Na clínica, não há nada de que as mulheres mais se queixem, do que o silêncio masculino, de que os homens não falam, nada dizem e eles não entendem o que há para ser dito. Não é que eles não amem, e sim que, para eles, o amor pode ser algo que é escusado dizer, nos assinala Lacan. Mas para a mulher "o amor não é uma evidência". Para elas o ato sexual tem que ser envolto em amor, e até num único amor, e quando elas o pedem, o que estão pedindo, de fato, é que a assegurem como sujeito de sua sustentação fálica. Para a mulher o homem pode ser o amor ou a devastação. A devastação, de acordo com Colette Soler como aflição. "Os dois termos conotam, ao mesmo tempo, as agonias da dor e a destruição que aniquila.", nos diz a autora. Interessante notar que Lacan utilizara a palavra 'devastação' para falar da relação da filha com a mãe, o que seria uma continuidade da tese freudiana segundo a qual a filha, numa reivindicação fálica, transfere para o homem, o mesmo tipo de relação que teve com a mãe, incluindo aí todo tipo de censura a ela dirigida. Seria, então, o homem herdeiro da relação com a mãe? A filha continua reivindicando o falo com o homem? Devastação pode incluir reivindicação, mas não é apenas isso, uma vez que não inclui o mesmo registro. Devastação é da ordem do Real e reivindicação é da ordem do simbólico, tem a ver com o registro fálico. O que seria, então, devastação? Para Lacan, a devastação na mulher leva a cabo essa insistência de amor, aí “não há limites às concessões que cada uma faz para um homem: de seu corpo, de sua alma, de seus bens”. Jacques Allan Miller nos fala que "para amar é necessário falar; para gozar é preciso amar”, ou seja, "para uma mulher – não se pode gozar sem palavras.” Isso coloca muitas vezes, do lado feminino, uma demanda de amor infinita, o que pode retornar em forma de devastação. O encontro com um homem pode fazer limite a esse gozo e funcionar como parceiro sintoma ou, caso contrário, se não circunscrever esse ilimitado, poderá ser uma devastação. Aposta-se que ao final de um percurso de análise, o sujeito sai do imaginário das paixões e aprende verdadeiramente a amar, considerando sobretudo, as diferenças.

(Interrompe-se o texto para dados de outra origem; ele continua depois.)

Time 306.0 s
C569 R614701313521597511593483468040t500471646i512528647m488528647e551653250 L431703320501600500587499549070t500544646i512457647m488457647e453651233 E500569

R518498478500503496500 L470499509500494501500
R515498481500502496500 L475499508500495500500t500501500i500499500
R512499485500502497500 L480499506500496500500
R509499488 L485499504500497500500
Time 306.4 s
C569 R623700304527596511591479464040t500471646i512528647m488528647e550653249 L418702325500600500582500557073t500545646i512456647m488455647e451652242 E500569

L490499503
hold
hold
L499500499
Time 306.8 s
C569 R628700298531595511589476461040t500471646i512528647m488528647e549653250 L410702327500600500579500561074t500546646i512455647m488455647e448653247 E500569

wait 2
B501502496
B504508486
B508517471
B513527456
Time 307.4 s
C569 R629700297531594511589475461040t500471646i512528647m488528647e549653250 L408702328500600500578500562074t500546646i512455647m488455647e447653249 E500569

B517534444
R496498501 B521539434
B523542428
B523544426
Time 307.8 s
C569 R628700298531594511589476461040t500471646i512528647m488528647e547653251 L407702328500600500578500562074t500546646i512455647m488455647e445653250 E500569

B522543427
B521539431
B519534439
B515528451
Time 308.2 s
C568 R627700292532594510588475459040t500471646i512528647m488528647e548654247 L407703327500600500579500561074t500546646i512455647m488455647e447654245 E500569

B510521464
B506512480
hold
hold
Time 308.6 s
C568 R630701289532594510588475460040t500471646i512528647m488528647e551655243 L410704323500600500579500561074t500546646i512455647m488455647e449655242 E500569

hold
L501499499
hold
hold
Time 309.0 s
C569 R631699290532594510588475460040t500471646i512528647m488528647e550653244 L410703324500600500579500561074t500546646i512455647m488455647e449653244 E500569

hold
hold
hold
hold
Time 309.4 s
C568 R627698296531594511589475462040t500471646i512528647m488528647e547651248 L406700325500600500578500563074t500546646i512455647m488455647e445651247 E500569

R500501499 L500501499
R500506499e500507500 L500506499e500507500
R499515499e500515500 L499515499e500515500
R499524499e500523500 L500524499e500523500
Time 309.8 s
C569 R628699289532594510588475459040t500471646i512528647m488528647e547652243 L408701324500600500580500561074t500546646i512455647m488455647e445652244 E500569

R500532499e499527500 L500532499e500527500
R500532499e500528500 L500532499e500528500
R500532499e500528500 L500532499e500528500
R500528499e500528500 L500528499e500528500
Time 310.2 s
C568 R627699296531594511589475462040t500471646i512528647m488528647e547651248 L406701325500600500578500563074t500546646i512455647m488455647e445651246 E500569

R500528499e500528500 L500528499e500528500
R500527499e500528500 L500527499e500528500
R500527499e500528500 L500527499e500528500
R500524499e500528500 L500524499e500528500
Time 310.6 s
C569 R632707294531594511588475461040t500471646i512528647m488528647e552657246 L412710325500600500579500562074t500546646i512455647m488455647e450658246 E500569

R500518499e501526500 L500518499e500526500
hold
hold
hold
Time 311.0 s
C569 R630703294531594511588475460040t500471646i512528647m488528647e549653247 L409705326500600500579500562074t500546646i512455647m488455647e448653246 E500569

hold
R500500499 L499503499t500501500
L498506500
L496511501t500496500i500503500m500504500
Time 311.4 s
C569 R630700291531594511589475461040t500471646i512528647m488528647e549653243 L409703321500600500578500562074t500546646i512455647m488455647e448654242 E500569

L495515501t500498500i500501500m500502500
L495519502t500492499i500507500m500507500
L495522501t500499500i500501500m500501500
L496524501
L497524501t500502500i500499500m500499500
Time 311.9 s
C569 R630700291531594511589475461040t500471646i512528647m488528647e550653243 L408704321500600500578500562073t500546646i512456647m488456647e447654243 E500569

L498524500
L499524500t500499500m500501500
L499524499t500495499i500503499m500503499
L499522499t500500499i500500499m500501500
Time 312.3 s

Referências Bibliográficas FREUD, Sigmund. O Mal estar na Civilização. Obras Psicológicas Completas. Rio de Janeiro: Imago, V.XXI, 1968. _______________. Sobre o Narcisismo: uma introdução. obras Psicológicas Completas. Rio de Janeiro: Imago, V. XIV, 1968.

LACAN, Jacques. Seminário, livro 20: mais ainda. Rio de Janeiro: Zahar, 1972 NASIO, J.D. A Fantasia. Rio de Janeiro: Zahar, 2007 SOLER, Colette. O que Lacan dizia das mulheres. Rio de Janeiro: Zahar, 2005.